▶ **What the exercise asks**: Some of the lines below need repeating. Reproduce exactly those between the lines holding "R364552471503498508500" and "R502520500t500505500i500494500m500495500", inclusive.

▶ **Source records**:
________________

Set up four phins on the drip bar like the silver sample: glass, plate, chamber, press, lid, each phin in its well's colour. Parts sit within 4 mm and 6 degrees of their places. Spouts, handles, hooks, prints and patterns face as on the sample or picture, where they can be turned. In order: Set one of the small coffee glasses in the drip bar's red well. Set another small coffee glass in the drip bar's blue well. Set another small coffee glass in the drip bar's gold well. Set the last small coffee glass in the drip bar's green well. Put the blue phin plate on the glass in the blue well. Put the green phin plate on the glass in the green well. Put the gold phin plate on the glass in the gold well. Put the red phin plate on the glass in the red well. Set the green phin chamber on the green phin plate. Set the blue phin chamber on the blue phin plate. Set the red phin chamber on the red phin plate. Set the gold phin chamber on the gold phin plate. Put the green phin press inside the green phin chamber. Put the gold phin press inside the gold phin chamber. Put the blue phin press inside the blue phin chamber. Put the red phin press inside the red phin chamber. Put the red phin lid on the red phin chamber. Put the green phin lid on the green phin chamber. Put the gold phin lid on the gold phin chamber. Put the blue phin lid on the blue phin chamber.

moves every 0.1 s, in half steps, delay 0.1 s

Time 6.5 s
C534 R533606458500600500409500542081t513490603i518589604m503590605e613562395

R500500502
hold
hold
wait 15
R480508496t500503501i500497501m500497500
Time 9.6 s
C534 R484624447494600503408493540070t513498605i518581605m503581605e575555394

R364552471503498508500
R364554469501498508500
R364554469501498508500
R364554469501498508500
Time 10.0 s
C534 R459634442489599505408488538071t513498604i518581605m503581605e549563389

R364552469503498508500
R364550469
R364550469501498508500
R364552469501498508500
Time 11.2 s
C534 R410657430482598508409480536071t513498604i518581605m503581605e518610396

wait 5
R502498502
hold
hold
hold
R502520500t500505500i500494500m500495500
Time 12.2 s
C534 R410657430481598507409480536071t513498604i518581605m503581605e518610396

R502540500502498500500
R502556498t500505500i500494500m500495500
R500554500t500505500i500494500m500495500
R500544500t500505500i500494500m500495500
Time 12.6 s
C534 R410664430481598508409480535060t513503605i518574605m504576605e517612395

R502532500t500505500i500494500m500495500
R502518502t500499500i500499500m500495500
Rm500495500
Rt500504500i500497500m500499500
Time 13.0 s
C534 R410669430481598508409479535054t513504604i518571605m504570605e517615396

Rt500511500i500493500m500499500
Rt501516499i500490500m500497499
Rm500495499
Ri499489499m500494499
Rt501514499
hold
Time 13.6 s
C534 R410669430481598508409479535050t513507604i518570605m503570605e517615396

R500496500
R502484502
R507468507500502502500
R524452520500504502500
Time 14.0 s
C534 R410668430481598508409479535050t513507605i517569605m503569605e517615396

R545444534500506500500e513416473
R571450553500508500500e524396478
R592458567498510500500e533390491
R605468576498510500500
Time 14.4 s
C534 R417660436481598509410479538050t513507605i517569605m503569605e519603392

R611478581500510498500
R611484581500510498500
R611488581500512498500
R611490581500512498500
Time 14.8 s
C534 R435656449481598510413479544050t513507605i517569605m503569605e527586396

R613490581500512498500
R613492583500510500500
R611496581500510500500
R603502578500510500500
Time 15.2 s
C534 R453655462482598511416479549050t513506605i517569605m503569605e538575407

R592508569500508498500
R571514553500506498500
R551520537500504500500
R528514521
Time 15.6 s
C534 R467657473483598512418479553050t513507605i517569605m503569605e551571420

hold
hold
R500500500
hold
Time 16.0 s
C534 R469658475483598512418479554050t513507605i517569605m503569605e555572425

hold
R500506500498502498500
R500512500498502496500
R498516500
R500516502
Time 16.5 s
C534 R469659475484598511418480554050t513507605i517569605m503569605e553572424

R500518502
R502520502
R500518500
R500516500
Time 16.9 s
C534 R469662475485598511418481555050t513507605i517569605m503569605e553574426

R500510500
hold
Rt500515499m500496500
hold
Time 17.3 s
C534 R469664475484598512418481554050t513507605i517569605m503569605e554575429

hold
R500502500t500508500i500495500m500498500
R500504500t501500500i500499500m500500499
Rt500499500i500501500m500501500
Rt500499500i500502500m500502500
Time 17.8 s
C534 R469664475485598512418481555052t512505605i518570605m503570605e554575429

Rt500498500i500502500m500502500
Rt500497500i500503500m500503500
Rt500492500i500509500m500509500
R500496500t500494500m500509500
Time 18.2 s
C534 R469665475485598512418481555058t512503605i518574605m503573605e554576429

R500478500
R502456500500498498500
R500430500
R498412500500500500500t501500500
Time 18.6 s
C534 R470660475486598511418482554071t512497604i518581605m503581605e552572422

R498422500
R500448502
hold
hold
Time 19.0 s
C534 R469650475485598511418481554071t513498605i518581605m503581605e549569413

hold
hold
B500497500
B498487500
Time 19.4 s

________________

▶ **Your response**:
R364552471503498508500
R364554469501498508500
R364554469501498508500
R364554469501498508500
Time 10.0 s
C534 R459634442489599505408488538071t513498604i518581605m503581605e549563389

R364552469503498508500
R364550469
R364550469501498508500
R364552469501498508500
Time 11.2 s
C534 R410657430482598508409480536071t513498604i518581605m503581605e518610396

wait 5
R502498502
hold
hold
hold
R502520500t500505500i500494500m500495500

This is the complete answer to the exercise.